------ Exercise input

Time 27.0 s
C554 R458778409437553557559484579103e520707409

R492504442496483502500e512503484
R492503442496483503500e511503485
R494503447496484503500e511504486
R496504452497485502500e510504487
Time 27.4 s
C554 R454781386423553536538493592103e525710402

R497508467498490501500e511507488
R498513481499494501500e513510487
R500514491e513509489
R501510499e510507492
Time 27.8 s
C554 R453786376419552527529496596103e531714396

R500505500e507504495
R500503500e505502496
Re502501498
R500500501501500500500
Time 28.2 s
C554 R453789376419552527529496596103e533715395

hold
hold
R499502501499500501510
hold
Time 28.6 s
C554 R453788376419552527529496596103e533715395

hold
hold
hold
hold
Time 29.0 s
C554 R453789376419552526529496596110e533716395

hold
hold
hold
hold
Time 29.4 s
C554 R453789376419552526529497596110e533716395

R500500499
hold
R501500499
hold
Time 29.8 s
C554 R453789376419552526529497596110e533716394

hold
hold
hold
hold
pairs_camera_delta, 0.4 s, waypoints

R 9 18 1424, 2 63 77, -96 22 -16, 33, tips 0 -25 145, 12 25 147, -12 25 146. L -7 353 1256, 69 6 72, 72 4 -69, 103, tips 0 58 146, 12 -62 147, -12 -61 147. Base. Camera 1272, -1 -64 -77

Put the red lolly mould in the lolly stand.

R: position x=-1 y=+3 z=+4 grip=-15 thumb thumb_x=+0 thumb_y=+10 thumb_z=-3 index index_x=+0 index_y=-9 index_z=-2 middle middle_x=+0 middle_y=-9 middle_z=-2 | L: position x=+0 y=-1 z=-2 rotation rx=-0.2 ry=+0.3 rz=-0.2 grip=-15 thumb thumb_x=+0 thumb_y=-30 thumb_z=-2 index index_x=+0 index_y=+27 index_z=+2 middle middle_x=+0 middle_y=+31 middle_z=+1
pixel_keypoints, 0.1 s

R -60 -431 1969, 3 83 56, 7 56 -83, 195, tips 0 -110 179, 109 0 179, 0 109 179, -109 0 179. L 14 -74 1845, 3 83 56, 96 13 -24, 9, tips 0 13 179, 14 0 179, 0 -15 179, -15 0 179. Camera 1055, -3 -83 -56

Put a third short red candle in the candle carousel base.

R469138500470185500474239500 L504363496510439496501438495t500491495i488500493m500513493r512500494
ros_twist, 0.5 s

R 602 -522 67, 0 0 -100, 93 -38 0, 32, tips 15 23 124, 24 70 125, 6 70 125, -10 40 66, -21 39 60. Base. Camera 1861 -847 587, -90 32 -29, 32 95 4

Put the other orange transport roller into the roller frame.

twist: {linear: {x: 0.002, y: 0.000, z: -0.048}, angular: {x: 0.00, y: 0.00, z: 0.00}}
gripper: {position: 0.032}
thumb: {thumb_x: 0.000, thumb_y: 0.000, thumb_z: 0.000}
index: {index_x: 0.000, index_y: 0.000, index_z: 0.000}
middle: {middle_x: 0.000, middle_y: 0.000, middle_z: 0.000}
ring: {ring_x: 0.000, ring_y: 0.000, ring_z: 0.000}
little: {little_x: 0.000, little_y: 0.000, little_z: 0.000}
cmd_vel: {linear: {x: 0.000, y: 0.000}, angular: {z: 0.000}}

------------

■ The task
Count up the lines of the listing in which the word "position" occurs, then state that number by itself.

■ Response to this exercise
2